The presentation of symptoms in people with Treacher Collins syndrome varies. Some individuals may be so mildly affected, they remain undiagnosed; others can have severe facial involvement and life-threatening airway compromise.[5] Most of the features of TCS are bilateral and are already recognisable at birth.

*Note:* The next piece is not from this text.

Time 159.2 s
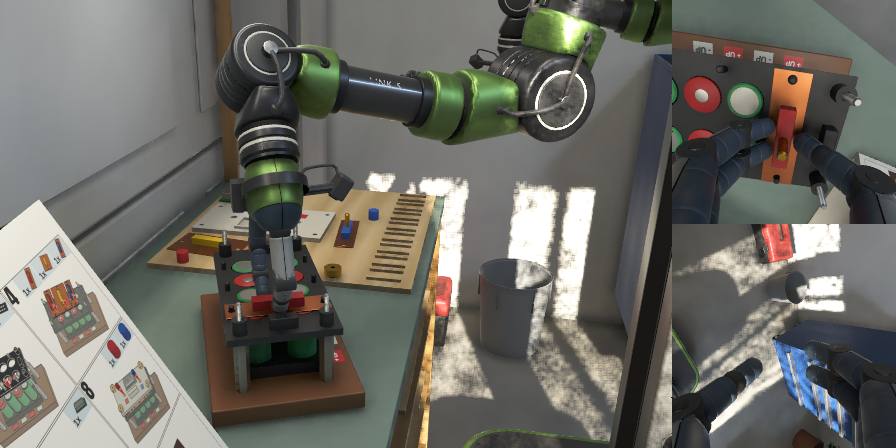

Patients are mostly characterized by these abnormalities:

  • Hypoplasia of the facial bones: Most described is an underdeveloped mandibular and zygomatic bone. This leads to a small and malformed jaw. Mandible hypoplasia can result in a malocclusion.[6]
  • Ear anomalies: The external ear anomalies consist of small, rotated, or even absent auricles. Also symmetric, bilateral stenosis or atresia of the external auditory canals is described.[7] In most cases, the ossicles and the middle ear cavity were dysmorphic. Inner ear malformations are rarely described. As a result of these abnormalities, a majority of the individuals with TCS have conductive hearing loss.[8]
  • Most patients experience eye problems, varying from colobomata of the lower eyelids and aplasia of lid lashes to short, down-slanting palpebral fissures, and missing eyelashes. Vision loss can occur and is associated with strabismus, refractive errors, and anisometropia.[7][9]
  • Cleft palate [6]
  • Airway problems, which are often a result of mandibular hypoplasia, can occur.[6]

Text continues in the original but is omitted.